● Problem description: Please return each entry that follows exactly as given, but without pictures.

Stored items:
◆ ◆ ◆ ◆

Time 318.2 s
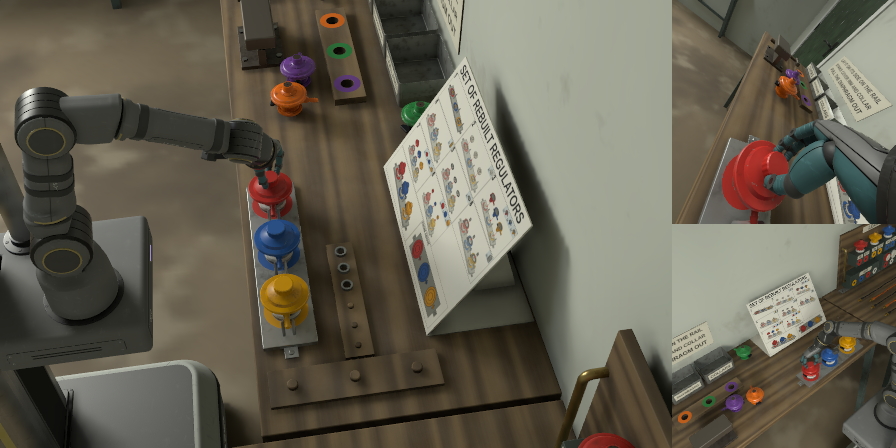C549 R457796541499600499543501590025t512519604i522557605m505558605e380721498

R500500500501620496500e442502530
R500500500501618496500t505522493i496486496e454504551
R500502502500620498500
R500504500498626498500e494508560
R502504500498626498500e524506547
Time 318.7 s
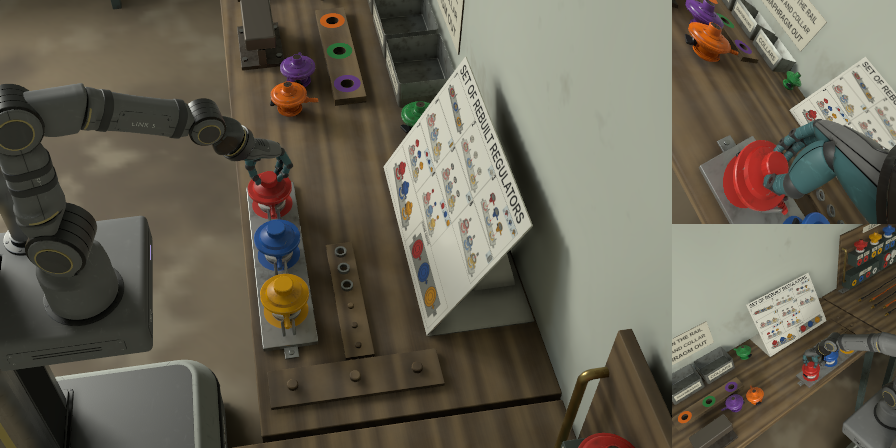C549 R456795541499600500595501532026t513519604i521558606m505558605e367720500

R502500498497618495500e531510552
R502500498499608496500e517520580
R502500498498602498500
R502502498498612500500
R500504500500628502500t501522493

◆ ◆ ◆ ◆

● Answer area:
Time 318.2 s
C549 R457796541499600499543501590025t512519604i522557605m505558605e380721498

R500500500501620496500e442502530
R500500500501618496500t505522493i496486496e454504551
R500502502500620498500
R500504500498626498500e494508560
R502504500498626498500e524506547
Time 318.7 s
C549 R456795541499600500595501532026t513519604i521558606m505558605e367720500

R502500498497618495500e531510552
R502500498499608496500e517520580
R502500498498602498500
R502502498498612500500
R500504500500628502500t501522493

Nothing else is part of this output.